My ability to keep social information to myself didn’t begin until my addiction journey started. Even though, I would become emotionally upset when suspecting others shared information, I had shared. One of my first steps was understanding how hurtful gossiping can be to others. Along with the inability to build trust with a big mouth. I thought it was a key toward being accepted and getting attention from people. If I was the person who was seen as trusted, friends would come to me for information. It made sense that my willingness to carefully dispense of it, would keep them coming back for more info. It turned out to be another form of illogical emotional thinking about relationships. The realization that I was using people, just as I was being used, was challenging to accept. In the end, the behavior I thought to be getting me attention, was getting me disrespected. The feeling of that disrespect only contributed to an anger issue, trying to be hidden. Instead of making myself into the center of attention, which I inappropriately strived to be, my behavior made me into a joke. The only way it seemed to curb the pattern was to take on the fantasizing challenge. After finding it to be a major participant in my irrational social beliefs. It took some time along the walk of being clean to understand the impact of my choices. But, once I could own up to the chaos I was creating, things turned more positive. The interesting part of my first section of the journey was it being done in basic solitude. I pulled away from most of my friends. Now, the return has me a bit confused.

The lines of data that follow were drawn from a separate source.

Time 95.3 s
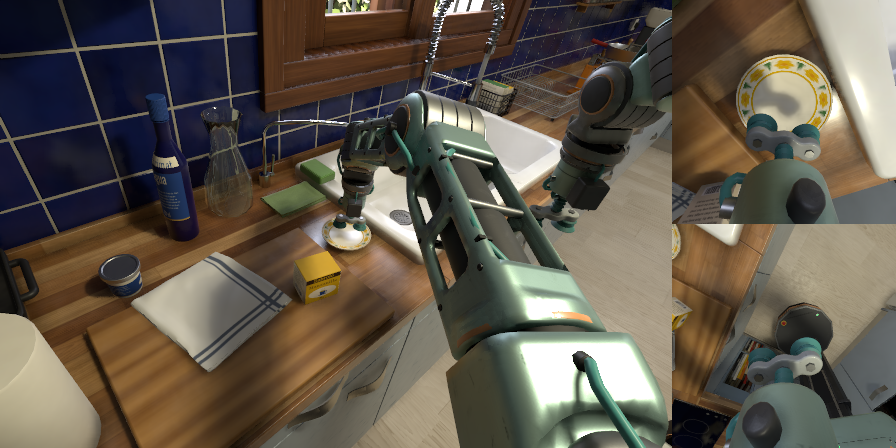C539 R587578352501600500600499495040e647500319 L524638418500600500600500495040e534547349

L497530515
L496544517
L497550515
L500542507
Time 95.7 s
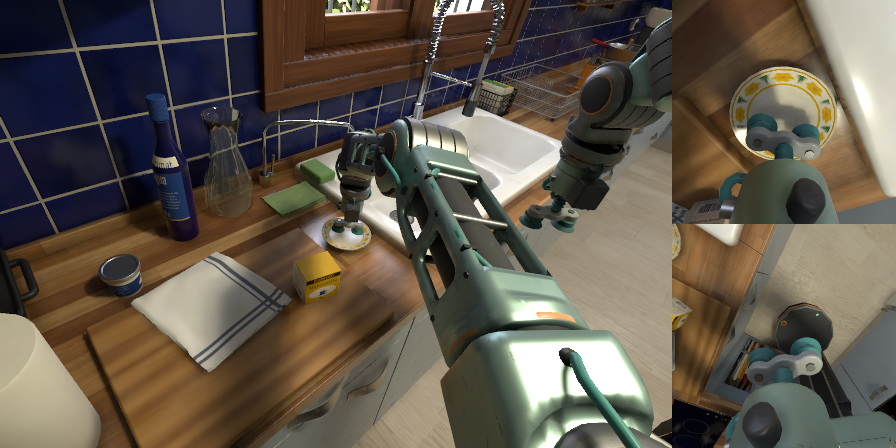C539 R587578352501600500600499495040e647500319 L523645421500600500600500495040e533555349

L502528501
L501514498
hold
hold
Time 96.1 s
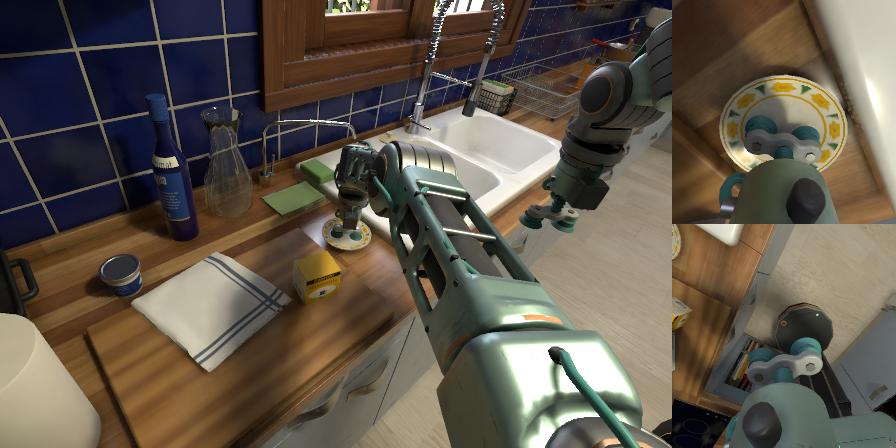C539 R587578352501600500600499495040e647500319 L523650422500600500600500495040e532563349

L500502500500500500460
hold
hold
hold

Relationships seem to be at the corner of many of our lives. They help support us in so many of the things we do daily. If someone had told me to begin my healing journey, my social relationships would change, I don’t know what would have come to mind. Other than, my thinking that many of them would improve dramatically. It has been found to be true, many of my relationships have shown improvement. My addictive behavior was causing instability in my personality. Making me challenging to be around within many situations. I had a lot of growing to accomplish. I didn’t realize, not all of my relationships would fall into such a positive category. Some would struggle with the idea of my stripes changing. Seemingly wanting me to remain inside the dysfunctional bubble I had occupied for years. Those relationships can be full of triggers, having me fall into feelings of temptation. The saddest part of my journey seemingly requires me to look at these relationships unapologetically. If they aren’t helping the forward progress of my path, maybe they need to end. I am starting to learn how to let go of striving for acceptance at any cost. Proving to myself that I have worth. However, within the process of increasing self-esteem, we might gain the ability of seeing social connection with more clarity. Now, the knowledge of understanding when to let go, requires developing.